Other direct-reading monitors sample by diffusion and are deployed for 1-8 hours. These devices provide an average carbon dioxide level for the measurement period and are an inexpensive way of obtaining a time-weighted average value.

b. Infrared analysers

Infrared analysers consist of sample and reference cells, a detector, and a broad band source of infrared radiation. These direct-reading continuous analysers respond quickly and can be moved from location to location to provide an immediate measurement of carbon dioxide. Care must be exercised to properly establish the zero and span settings and the device should be calibrated before and after each day of testing. The instrument must be allowed to reach thermal equilibrium before operation.

Advantages of the infrared analyser are portability, sensitivity, and instant and continuous monitoring capability. Disadvantages are its cost, its tendency to drift with time, its susceptibility to mechanical shock, and the need for frequent calibration.

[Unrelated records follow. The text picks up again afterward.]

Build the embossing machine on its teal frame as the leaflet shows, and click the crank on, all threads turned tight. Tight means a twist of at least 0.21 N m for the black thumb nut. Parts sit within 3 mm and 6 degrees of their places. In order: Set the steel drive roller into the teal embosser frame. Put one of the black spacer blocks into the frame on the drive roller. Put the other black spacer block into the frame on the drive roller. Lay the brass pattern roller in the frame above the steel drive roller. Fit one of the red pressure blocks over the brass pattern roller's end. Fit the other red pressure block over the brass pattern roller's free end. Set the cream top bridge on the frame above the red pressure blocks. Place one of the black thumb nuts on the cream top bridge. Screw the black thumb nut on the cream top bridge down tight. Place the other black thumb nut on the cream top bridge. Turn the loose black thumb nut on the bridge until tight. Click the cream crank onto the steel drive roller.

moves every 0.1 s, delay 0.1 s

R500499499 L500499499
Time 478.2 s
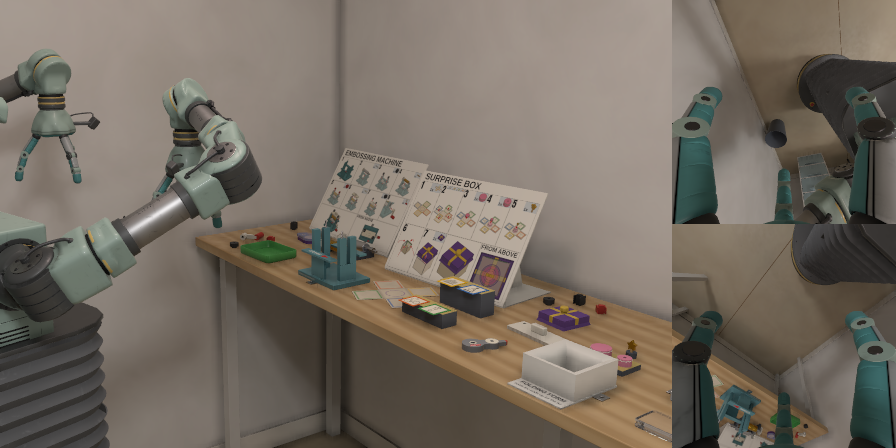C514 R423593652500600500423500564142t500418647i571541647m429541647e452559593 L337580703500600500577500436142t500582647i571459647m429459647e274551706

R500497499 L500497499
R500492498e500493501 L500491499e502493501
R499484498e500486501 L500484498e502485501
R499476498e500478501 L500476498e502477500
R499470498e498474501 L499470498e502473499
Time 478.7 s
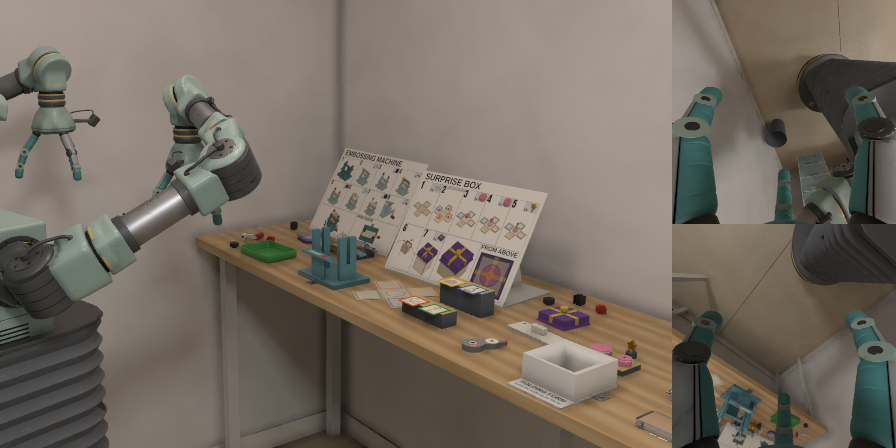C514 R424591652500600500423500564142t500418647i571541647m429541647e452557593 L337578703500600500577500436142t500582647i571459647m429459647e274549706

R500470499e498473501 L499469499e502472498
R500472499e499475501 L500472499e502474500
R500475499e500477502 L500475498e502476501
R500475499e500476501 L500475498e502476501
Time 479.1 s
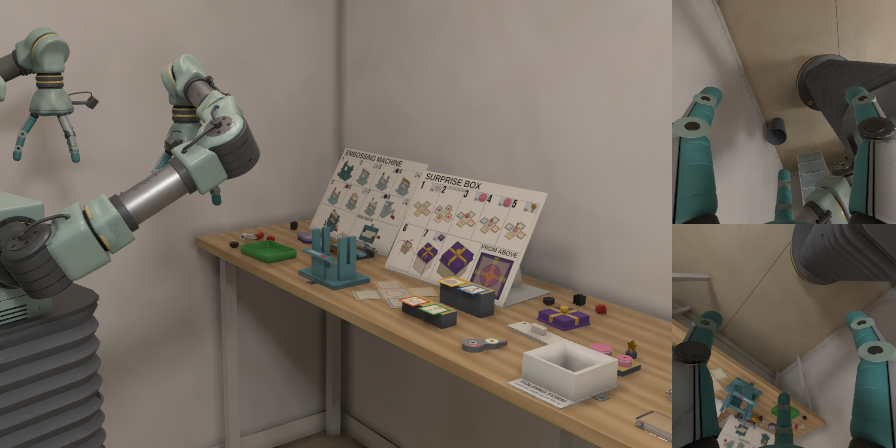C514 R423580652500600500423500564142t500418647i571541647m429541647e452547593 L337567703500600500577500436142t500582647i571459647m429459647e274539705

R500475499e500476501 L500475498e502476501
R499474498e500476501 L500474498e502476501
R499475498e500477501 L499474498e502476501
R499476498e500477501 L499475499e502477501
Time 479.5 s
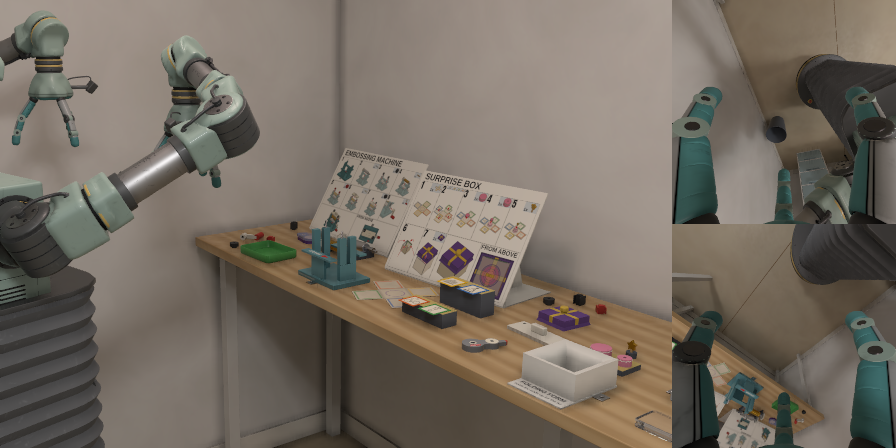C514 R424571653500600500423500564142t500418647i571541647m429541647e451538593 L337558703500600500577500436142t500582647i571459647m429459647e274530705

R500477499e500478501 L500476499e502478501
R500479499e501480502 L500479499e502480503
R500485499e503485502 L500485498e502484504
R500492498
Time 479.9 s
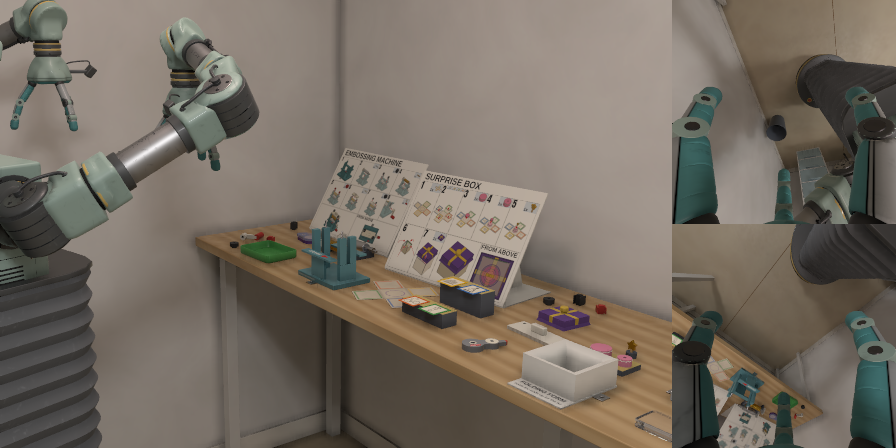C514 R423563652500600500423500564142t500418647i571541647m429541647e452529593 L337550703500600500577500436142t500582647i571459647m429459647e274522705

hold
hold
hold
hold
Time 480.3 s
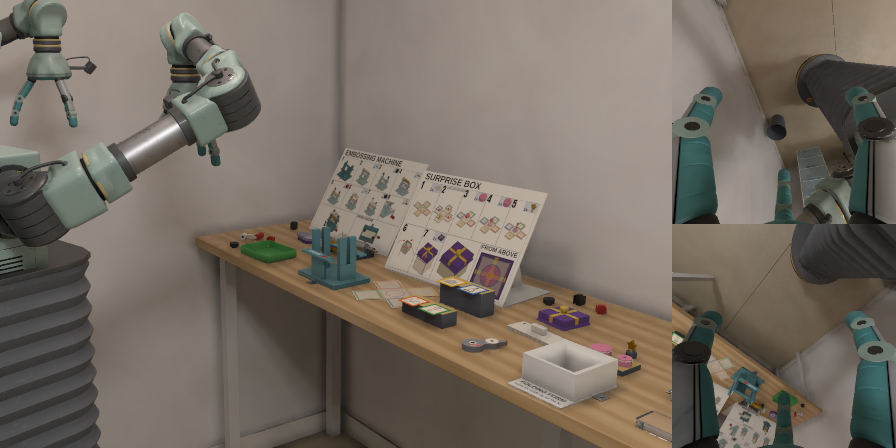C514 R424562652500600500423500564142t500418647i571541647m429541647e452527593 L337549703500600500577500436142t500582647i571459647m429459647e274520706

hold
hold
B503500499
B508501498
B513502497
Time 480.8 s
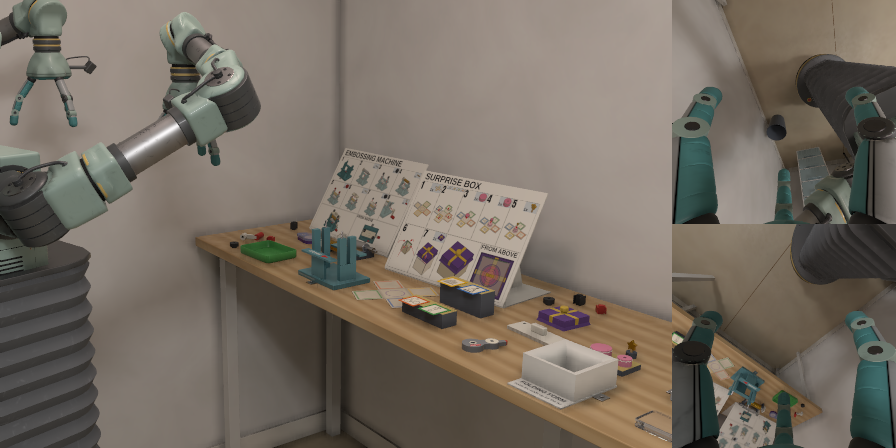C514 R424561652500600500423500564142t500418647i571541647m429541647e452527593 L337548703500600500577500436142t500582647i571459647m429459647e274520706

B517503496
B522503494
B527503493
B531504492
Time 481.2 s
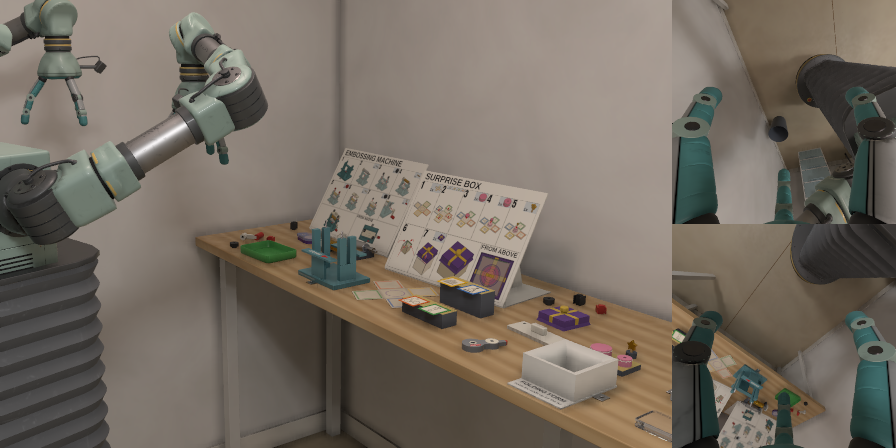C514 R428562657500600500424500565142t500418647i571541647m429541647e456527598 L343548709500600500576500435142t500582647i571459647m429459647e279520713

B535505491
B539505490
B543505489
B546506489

5.2.2.3 Strategy for Remediation

Ventilation effectiveness can be improved by:

• adjusting and rebalancing the ventilation system (supply and return diffusers) to reflect current occupancy levels, and heat and contaminant generation locations
• increasing the outside air supply
• removing obstructions from the return plenum
• controlling pressure relationships, exhausting areas where pollutants are generatedaltering the source/distribution relationship by changing the physical arrangements of supply and return diffusers or furniture and partitions
• upgrading the air distribution system by increasing fan capacity in either the supply or the return system.